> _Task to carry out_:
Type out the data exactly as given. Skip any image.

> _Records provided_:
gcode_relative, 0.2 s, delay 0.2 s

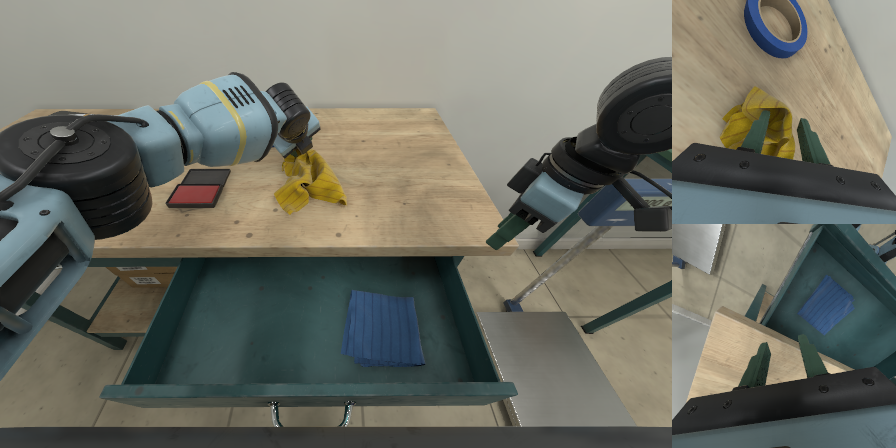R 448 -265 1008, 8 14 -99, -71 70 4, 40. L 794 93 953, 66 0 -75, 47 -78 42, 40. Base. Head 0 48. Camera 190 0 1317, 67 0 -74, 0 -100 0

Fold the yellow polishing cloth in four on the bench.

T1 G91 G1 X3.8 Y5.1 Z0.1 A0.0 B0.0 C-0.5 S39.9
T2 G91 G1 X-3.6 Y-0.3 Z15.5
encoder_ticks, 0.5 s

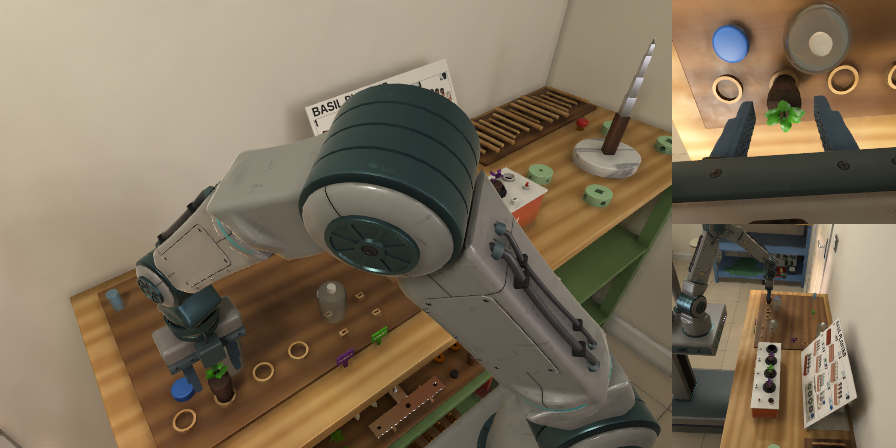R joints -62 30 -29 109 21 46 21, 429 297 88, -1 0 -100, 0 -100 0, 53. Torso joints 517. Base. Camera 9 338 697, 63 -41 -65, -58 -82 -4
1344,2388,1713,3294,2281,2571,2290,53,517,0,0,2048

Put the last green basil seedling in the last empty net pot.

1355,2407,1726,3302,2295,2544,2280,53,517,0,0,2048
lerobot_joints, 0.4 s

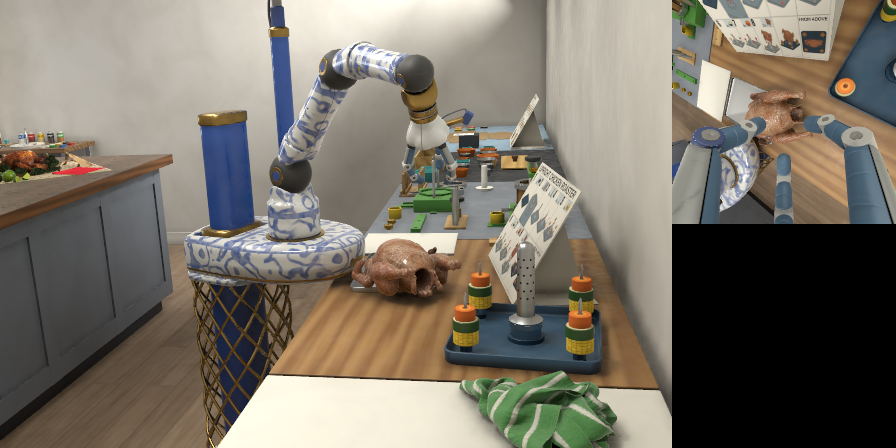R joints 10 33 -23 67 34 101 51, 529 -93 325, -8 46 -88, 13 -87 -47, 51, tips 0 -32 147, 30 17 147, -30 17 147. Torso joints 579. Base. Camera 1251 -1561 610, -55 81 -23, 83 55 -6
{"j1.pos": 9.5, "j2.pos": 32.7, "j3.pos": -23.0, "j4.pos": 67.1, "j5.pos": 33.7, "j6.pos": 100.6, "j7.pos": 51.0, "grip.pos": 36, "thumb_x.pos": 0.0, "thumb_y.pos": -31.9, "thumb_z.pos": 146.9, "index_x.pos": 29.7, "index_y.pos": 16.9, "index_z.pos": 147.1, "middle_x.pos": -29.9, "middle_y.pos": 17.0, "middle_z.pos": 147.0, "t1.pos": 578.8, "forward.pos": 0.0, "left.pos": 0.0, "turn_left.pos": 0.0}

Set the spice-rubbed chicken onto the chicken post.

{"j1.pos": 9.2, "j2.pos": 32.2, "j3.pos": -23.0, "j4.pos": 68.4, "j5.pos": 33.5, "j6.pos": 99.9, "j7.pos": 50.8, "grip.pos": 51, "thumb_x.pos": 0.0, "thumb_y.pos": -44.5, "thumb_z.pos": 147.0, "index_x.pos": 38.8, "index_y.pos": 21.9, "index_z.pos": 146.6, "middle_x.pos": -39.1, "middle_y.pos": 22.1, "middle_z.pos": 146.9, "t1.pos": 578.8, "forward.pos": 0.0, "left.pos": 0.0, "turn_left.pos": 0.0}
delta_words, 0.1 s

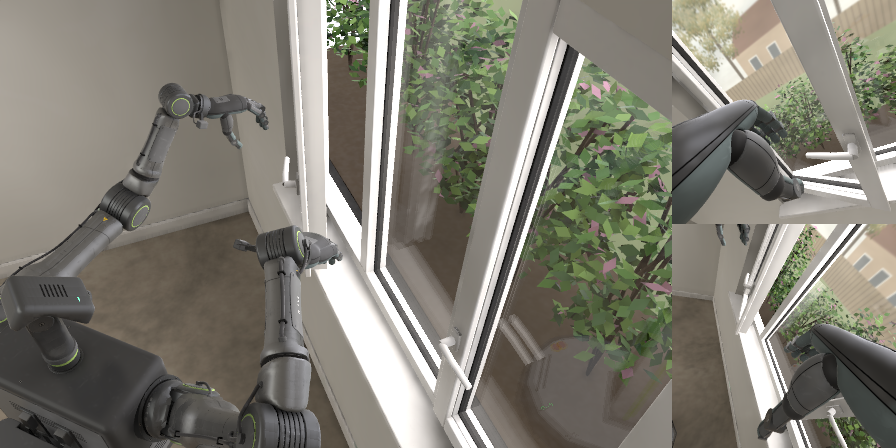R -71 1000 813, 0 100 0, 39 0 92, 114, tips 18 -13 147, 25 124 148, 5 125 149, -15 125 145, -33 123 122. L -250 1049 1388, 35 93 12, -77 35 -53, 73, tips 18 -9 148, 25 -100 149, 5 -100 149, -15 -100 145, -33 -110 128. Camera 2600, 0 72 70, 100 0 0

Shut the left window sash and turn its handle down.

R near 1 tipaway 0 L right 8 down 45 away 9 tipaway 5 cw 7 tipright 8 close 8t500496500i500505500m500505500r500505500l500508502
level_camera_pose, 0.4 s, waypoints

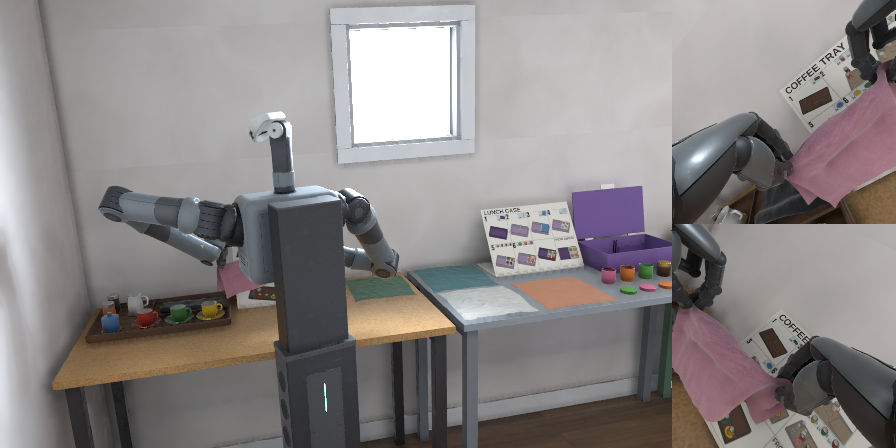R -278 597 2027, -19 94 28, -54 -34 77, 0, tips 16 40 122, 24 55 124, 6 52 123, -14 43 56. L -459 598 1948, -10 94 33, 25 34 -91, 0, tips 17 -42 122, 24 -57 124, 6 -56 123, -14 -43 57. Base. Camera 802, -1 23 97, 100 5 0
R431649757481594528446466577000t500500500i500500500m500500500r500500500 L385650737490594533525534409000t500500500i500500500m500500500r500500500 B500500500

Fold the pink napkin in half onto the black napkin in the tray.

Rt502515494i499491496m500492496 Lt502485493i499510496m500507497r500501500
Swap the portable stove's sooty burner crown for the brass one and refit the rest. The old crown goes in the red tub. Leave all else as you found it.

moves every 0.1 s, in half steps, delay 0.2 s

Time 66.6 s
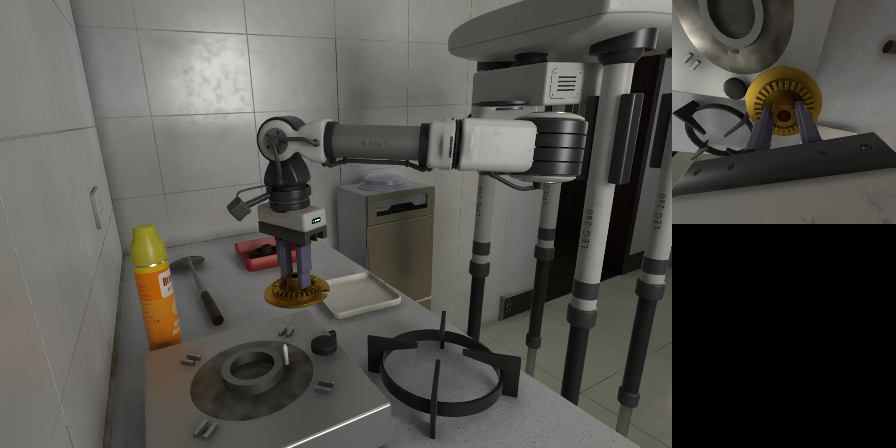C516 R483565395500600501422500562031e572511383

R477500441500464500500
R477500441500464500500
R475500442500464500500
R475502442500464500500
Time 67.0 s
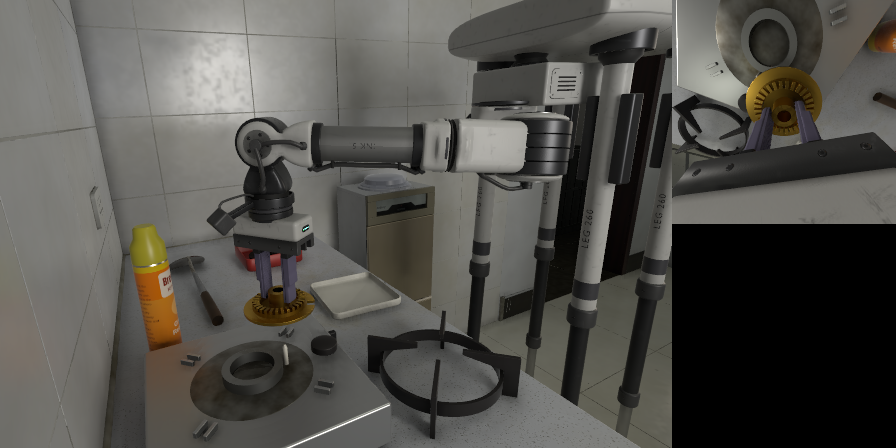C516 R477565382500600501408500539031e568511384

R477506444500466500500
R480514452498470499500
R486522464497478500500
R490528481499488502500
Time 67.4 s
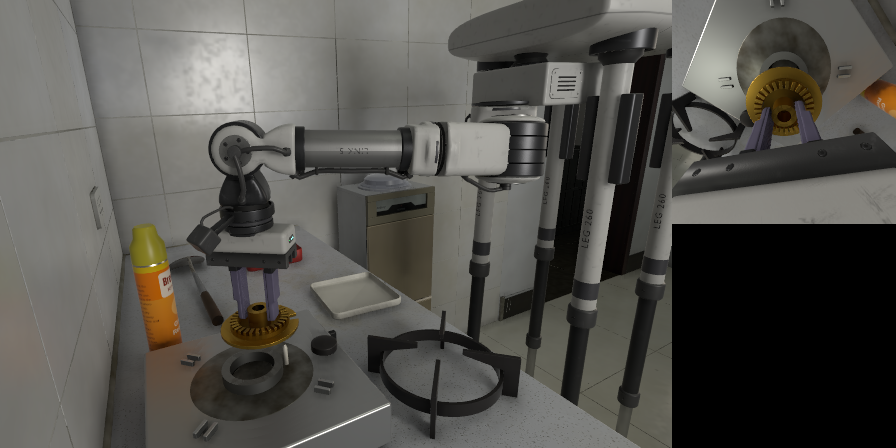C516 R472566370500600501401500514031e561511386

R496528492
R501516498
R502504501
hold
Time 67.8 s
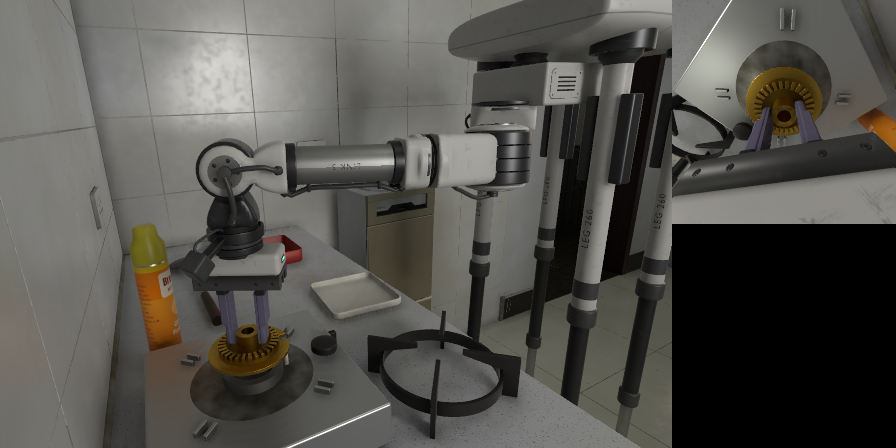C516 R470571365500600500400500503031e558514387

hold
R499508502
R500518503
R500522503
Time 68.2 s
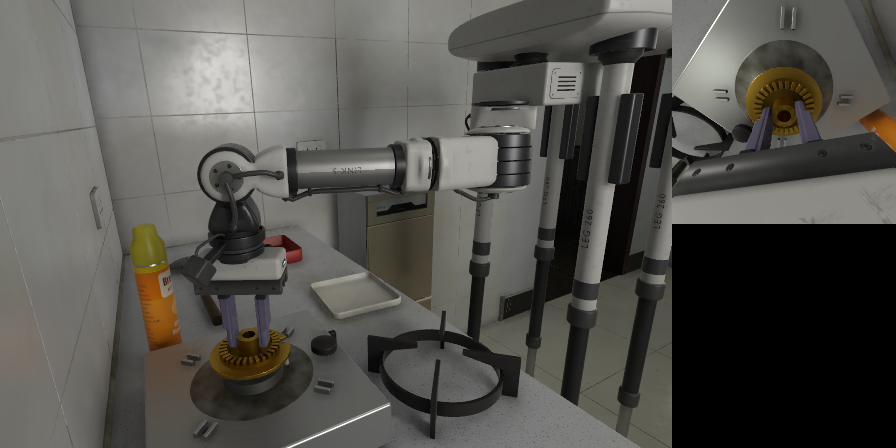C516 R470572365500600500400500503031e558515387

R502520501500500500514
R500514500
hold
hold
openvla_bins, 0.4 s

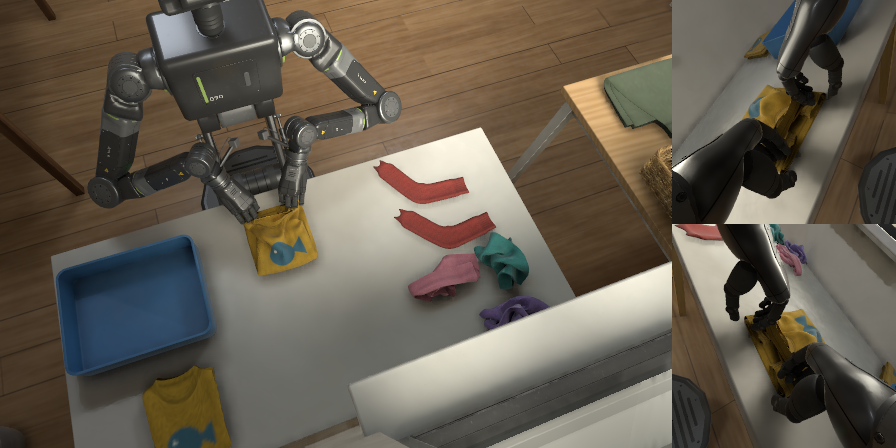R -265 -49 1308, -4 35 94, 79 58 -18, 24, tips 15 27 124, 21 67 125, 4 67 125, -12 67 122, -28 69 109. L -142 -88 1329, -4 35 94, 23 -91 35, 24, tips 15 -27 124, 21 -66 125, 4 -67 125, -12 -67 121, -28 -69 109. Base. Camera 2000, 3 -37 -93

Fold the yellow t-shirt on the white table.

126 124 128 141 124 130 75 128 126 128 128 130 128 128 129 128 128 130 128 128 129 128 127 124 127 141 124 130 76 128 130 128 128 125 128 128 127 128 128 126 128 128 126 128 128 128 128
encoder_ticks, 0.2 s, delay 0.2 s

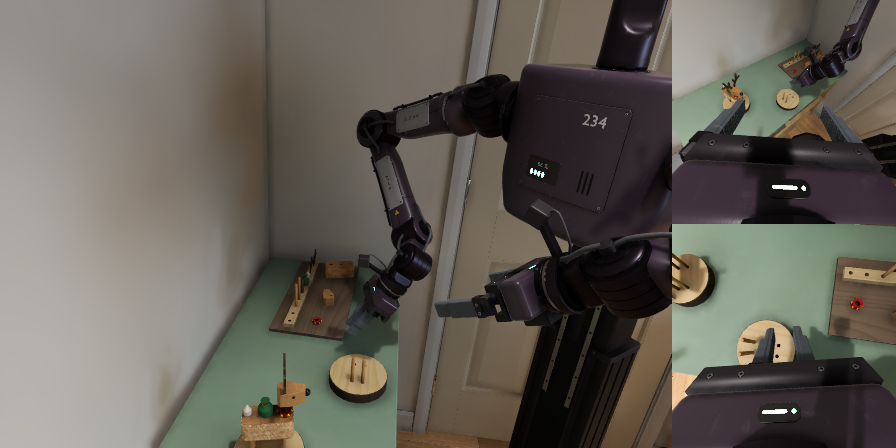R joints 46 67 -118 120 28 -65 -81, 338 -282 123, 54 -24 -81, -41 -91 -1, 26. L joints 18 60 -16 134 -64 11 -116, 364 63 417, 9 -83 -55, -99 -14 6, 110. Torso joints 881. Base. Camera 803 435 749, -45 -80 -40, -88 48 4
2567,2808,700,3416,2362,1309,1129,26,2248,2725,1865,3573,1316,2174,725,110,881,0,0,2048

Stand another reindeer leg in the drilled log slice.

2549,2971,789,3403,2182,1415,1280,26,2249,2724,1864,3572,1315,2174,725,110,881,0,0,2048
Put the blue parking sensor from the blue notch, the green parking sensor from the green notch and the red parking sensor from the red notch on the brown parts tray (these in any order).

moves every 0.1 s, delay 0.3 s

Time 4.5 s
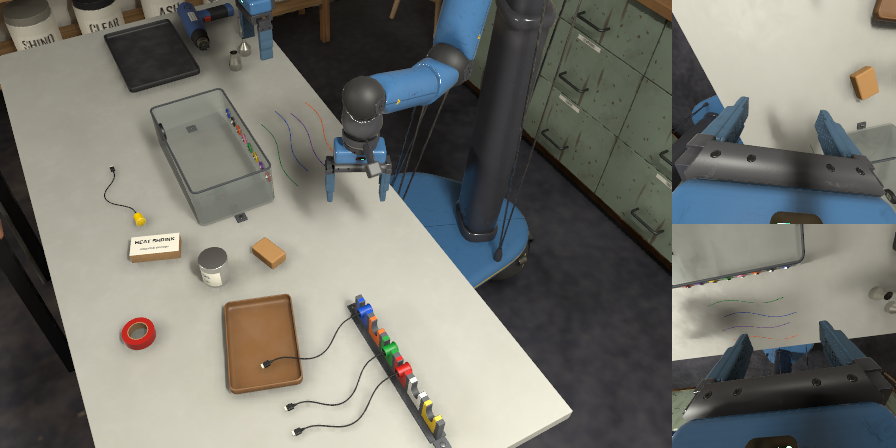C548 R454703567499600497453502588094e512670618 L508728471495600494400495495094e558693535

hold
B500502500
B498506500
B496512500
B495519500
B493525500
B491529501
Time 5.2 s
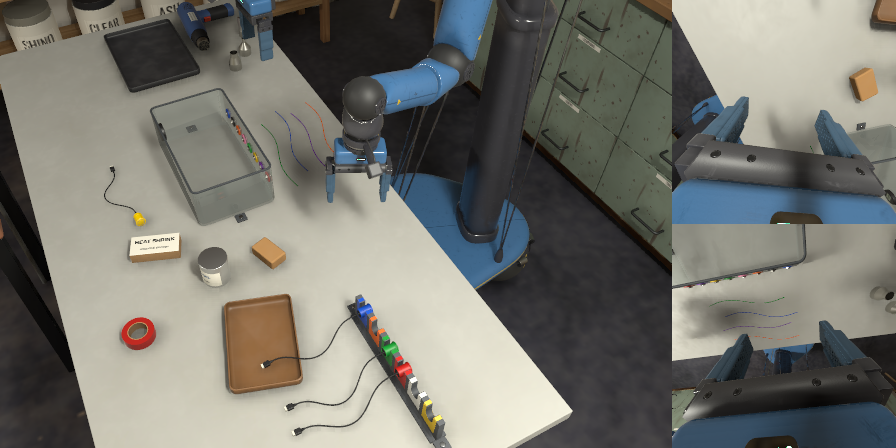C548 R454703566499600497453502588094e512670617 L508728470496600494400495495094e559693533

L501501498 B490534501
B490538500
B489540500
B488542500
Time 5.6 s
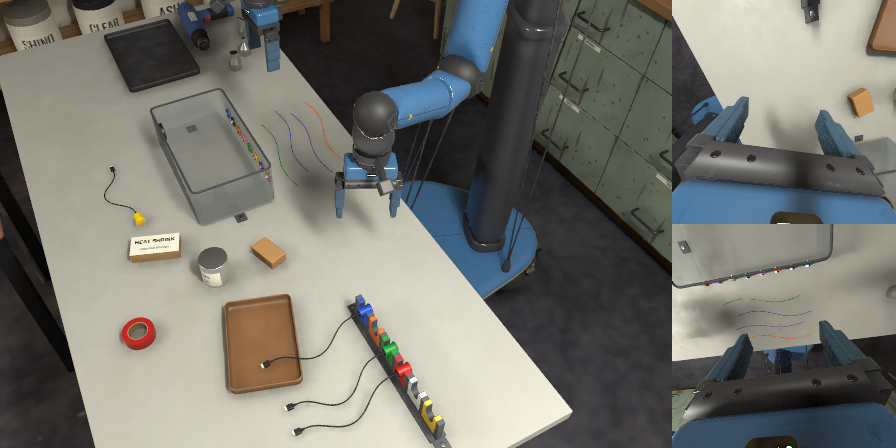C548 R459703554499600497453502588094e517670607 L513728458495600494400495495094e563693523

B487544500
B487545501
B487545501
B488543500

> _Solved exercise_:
gcode_relative, 0.2 s, delay 0.2 s

R 448 -265 1008, 8 14 -99, -71 70 4, 40. L 794 93 953, 66 0 -75, 47 -78 42, 40. Base. Head 0 48. Camera 190 0 1317, 67 0 -74, 0 -100 0

Fold the yellow polishing cloth in four on the bench.

T1 G91 G1 X3.8 Y5.1 Z0.1 A0.0 B0.0 C-0.5 S39.9
T2 G91 G1 X-3.6 Y-0.3 Z15.5
encoder_ticks, 0.5 s

R joints -62 30 -29 109 21 46 21, 429 297 88, -1 0 -100, 0 -100 0, 53. Torso joints 517. Base. Camera 9 338 697, 63 -41 -65, -58 -82 -4
1344,2388,1713,3294,2281,2571,2290,53,517,0,0,2048

Put the last green basil seedling in the last empty net pot.

1355,2407,1726,3302,2295,2544,2280,53,517,0,0,2048
lerobot_joints, 0.4 s

R joints 10 33 -23 67 34 101 51, 529 -93 325, -8 46 -88, 13 -87 -47, 51, tips 0 -32 147, 30 17 147, -30 17 147. Torso joints 579. Base. Camera 1251 -1561 610, -55 81 -23, 83 55 -6
{"j1.pos": 9.5, "j2.pos": 32.7, "j3.pos": -23.0, "j4.pos": 67.1, "j5.pos": 33.7, "j6.pos": 100.6, "j7.pos": 51.0, "grip.pos": 36, "thumb_x.pos": 0.0, "thumb_y.pos": -31.9, "thumb_z.pos": 146.9, "index_x.pos": 29.7, "index_y.pos": 16.9, "index_z.pos": 147.1, "middle_x.pos": -29.9, "middle_y.pos": 17.0, "middle_z.pos": 147.0, "t1.pos": 578.8, "forward.pos": 0.0, "left.pos": 0.0, "turn_left.pos": 0.0}

Set the spice-rubbed chicken onto the chicken post.

{"j1.pos": 9.2, "j2.pos": 32.2, "j3.pos": -23.0, "j4.pos": 68.4, "j5.pos": 33.5, "j6.pos": 99.9, "j7.pos": 50.8, "grip.pos": 51, "thumb_x.pos": 0.0, "thumb_y.pos": -44.5, "thumb_z.pos": 147.0, "index_x.pos": 38.8, "index_y.pos": 21.9, "index_z.pos": 146.6, "middle_x.pos": -39.1, "middle_y.pos": 22.1, "middle_z.pos": 146.9, "t1.pos": 578.8, "forward.pos": 0.0, "left.pos": 0.0, "turn_left.pos": 0.0}
delta_words, 0.1 s

R -71 1000 813, 0 100 0, 39 0 92, 114, tips 18 -13 147, 25 124 148, 5 125 149, -15 125 145, -33 123 122. L -250 1049 1388, 35 93 12, -77 35 -53, 73, tips 18 -9 148, 25 -100 149, 5 -100 149, -15 -100 145, -33 -110 128. Camera 2600, 0 72 70, 100 0 0

Shut the left window sash and turn its handle down.

R near 1 tipaway 0 L right 8 down 45 away 9 tipaway 5 cw 7 tipright 8 close 8t500496500i500505500m500505500r500505500l500508502
level_camera_pose, 0.4 s, waypoints

R -278 597 2027, -19 94 28, -54 -34 77, 0, tips 16 40 122, 24 55 124, 6 52 123, -14 43 56. L -459 598 1948, -10 94 33, 25 34 -91, 0, tips 17 -42 122, 24 -57 124, 6 -56 123, -14 -43 57. Base. Camera 802, -1 23 97, 100 5 0
R431649757481594528446466577000t500500500i500500500m500500500r500500500 L385650737490594533525534409000t500500500i500500500m500500500r500500500 B500500500

Fold the pink napkin in half onto the black napkin in the tray.

Rt502515494i499491496m500492496 Lt502485493i499510496m500507497r500501500
Swap the portable stove's sooty burner crown for the brass one and refit the rest. The old crown goes in the red tub. Leave all else as you found it.

moves every 0.1 s, in half steps, delay 0.2 s

Time 66.6 s
C516 R483565395500600501422500562031e572511383

R477500441500464500500
R477500441500464500500
R475500442500464500500
R475502442500464500500
Time 67.0 s
C516 R477565382500600501408500539031e568511384

R477506444500466500500
R480514452498470499500
R486522464497478500500
R490528481499488502500
Time 67.4 s
C516 R472566370500600501401500514031e561511386

R496528492
R501516498
R502504501
hold
Time 67.8 s
C516 R470571365500600500400500503031e558514387

hold
R499508502
R500518503
R500522503
Time 68.2 s
C516 R470572365500600500400500503031e558515387

R502520501500500500514
R500514500
hold
hold
openvla_bins, 0.4 s

R -265 -49 1308, -4 35 94, 79 58 -18, 24, tips 15 27 124, 21 67 125, 4 67 125, -12 67 122, -28 69 109. L -142 -88 1329, -4 35 94, 23 -91 35, 24, tips 15 -27 124, 21 -66 125, 4 -67 125, -12 -67 121, -28 -69 109. Base. Camera 2000, 3 -37 -93

Fold the yellow t-shirt on the white table.

126 124 128 141 124 130 75 128 126 128 128 130 128 128 129 128 128 130 128 128 129 128 127 124 127 141 124 130 76 128 130 128 128 125 128 128 127 128 128 126 128 128 126 128 128 128 128
encoder_ticks, 0.2 s, delay 0.2 s

R joints 46 67 -118 120 28 -65 -81, 338 -282 123, 54 -24 -81, -41 -91 -1, 26. L joints 18 60 -16 134 -64 11 -116, 364 63 417, 9 -83 -55, -99 -14 6, 110. Torso joints 881. Base. Camera 803 435 749, -45 -80 -40, -88 48 4
2567,2808,700,3416,2362,1309,1129,26,2248,2725,1865,3573,1316,2174,725,110,881,0,0,2048

Stand another reindeer leg in the drilled log slice.

2549,2971,789,3403,2182,1415,1280,26,2249,2724,1864,3572,1315,2174,725,110,881,0,0,2048
Put the blue parking sensor from the blue notch, the green parking sensor from the green notch and the red parking sensor from the red notch on the brown parts tray (these in any order).

moves every 0.1 s, delay 0.3 s

Time 4.5 s
C548 R454703567499600497453502588094e512670618 L508728471495600494400495495094e558693535

hold
B500502500
B498506500
B496512500
B495519500
B493525500
B491529501
Time 5.2 s
C548 R454703566499600497453502588094e512670617 L508728470496600494400495495094e559693533

L501501498 B490534501
B490538500
B489540500
B488542500
Time 5.6 s
C548 R459703554499600497453502588094e517670607 L513728458495600494400495495094e563693523

B487544500
B487545501
B487545501
B488543500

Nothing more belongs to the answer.